185 This gsmx format is an extension of the classic libgsm (GSM 06.10) format,
186 adding the possibility of SID frames and BFI markers (frame gaps) in addition
187 to regular speech frames, thus it can represent the content of a voice memo
188 recording made in DTX mode. These gsmx files can then be decoded into
189 playable WAV with our gsmfr-decode utility.
190
191 FreeCalypso tools for external generation of voice memo files
192 =============================================================
193
194 Using FreeCalypso tools, you can produce an external speech recording in GSM
195 06.10 FR1 codec format, convert it into TCS211 VM format, upload it into FC
196 device FFS with fc-fsio, and then play these externally-produced voice memos
197 with AT@VMP. The steps are as follows:
198
199 1) You can use gsmfr-encode to FR1-encode a speech sample from WAV into classic
200 .gsm format, or gsmfr-encode-r if the source is raw BE instead of WAV.

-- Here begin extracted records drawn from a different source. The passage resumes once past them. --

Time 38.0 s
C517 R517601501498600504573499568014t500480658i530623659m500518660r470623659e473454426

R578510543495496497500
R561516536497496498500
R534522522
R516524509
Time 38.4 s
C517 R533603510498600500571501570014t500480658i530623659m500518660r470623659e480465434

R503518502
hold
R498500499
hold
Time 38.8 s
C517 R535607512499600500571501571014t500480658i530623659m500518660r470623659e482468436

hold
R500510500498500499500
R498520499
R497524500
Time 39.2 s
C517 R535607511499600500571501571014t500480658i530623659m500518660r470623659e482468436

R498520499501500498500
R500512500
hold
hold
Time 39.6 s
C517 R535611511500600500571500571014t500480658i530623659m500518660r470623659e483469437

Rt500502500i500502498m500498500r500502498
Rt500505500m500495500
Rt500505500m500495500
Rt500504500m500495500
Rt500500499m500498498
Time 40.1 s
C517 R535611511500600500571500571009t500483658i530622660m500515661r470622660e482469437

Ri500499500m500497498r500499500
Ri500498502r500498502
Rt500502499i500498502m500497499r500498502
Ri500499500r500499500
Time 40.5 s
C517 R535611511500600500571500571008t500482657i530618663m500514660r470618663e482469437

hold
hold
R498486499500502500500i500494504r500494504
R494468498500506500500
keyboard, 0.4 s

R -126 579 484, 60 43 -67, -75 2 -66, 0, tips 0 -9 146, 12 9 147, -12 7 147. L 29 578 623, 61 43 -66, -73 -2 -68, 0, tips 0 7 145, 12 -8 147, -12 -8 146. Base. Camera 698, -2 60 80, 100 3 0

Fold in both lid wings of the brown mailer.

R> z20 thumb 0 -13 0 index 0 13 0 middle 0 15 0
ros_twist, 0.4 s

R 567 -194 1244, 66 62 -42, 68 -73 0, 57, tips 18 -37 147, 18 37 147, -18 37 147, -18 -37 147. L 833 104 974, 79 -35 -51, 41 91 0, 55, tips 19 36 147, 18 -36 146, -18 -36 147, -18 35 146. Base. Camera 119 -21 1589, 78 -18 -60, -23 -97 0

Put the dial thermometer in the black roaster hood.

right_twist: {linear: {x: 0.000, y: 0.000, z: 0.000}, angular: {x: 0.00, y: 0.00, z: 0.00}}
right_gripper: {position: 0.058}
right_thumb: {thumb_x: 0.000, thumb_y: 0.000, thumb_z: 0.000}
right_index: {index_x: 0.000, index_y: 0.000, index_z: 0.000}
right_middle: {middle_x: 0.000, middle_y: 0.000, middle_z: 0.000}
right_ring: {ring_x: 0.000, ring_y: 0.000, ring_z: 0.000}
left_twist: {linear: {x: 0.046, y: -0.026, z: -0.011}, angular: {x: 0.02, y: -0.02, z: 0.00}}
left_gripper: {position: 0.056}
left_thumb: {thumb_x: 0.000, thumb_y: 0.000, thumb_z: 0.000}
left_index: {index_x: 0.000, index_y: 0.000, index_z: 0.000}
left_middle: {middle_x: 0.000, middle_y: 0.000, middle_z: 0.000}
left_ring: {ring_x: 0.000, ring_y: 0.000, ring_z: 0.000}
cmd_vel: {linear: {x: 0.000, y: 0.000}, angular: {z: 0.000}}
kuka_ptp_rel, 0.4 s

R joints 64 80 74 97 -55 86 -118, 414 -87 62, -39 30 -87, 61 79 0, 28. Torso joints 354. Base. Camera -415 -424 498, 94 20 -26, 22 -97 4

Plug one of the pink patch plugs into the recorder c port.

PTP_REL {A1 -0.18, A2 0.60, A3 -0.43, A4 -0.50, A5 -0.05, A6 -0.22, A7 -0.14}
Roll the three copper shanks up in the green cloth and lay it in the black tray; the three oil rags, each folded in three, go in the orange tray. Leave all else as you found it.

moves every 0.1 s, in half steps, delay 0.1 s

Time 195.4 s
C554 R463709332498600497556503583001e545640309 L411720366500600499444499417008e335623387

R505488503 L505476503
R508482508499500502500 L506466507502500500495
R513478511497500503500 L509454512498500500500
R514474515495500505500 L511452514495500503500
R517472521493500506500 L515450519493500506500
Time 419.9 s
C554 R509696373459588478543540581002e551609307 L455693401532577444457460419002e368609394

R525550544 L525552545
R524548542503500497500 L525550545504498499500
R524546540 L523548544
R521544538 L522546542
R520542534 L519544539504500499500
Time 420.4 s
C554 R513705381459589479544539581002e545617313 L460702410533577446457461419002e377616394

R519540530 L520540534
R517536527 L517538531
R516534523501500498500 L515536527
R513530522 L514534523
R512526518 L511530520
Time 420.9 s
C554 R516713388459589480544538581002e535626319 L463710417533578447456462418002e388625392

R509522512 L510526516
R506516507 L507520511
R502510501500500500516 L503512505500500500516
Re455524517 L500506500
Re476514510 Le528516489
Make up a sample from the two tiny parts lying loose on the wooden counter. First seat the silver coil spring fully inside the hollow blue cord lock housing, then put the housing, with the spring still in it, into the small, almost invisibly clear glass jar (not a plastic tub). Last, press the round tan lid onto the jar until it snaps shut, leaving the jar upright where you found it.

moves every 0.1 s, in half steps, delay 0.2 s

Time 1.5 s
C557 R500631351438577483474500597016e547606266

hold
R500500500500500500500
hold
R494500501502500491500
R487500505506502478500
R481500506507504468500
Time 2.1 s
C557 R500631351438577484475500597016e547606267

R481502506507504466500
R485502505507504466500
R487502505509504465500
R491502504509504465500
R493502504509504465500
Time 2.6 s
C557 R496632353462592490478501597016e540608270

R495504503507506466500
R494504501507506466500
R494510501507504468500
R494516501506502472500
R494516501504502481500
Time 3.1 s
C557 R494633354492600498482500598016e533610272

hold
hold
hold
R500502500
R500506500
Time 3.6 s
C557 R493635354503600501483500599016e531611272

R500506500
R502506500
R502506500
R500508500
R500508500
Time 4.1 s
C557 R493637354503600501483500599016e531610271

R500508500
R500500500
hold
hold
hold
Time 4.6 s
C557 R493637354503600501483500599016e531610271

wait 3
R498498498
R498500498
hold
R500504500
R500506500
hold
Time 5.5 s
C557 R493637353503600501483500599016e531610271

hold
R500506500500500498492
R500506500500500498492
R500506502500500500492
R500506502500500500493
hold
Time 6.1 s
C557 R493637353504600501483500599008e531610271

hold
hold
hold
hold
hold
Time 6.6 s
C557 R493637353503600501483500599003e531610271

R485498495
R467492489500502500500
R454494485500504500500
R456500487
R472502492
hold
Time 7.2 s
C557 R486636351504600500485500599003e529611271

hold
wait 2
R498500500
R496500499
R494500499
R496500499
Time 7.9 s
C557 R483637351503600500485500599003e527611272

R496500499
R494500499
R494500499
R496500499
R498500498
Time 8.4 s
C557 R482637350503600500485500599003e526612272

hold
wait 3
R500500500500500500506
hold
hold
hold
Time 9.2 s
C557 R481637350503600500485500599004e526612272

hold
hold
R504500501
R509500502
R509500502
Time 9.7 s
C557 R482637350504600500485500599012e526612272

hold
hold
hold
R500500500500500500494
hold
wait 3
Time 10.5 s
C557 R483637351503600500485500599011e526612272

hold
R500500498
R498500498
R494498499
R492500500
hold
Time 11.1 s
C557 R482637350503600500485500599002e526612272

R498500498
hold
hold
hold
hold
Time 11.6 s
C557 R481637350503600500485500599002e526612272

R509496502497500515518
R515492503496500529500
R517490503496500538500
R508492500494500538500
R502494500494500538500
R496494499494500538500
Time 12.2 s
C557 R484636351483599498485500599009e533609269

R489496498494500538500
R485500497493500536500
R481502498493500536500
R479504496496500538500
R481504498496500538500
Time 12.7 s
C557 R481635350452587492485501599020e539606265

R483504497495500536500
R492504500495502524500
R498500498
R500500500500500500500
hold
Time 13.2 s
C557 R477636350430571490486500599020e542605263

201 Alternatively, you can use any other off-the-shelf software that can encode
202 FR1 and write libgsm format; SoX shipped with Slackware includes the
203 necessary support.
204
205 2) fc-gsm2vm converts a .gsm recording into non-DTX TCS211 VM format.
206
207 At the present time we don't have any tools for producing external DTX-enabled
208 VM recordings: the main limitation is that at least to this Mother's knowledge,
209 the published source software community does not currently possess a GSM 06.10
210 encoding library that has been extended with VAD and DTX functions. There is
211 classic libgsm from 1990s, used by everyone in the FOSS community who needs a
212 GSM 06.10 encoder or decoder, but it doesn't do DTX; we (FreeCalypso and
213 Themyscira Wireless) have produced our own libgsmfrp front-end that implements
214 Rx DTX handler functions (that's how we can properly decode FR1 streams that
215 contain SIDs and/or missing frames), but it doesn't help with DTX encoding.
216 Therefore, our ability to produce TCS211-compatible VM recordings externally is
217 currently limited to non-DTX mode.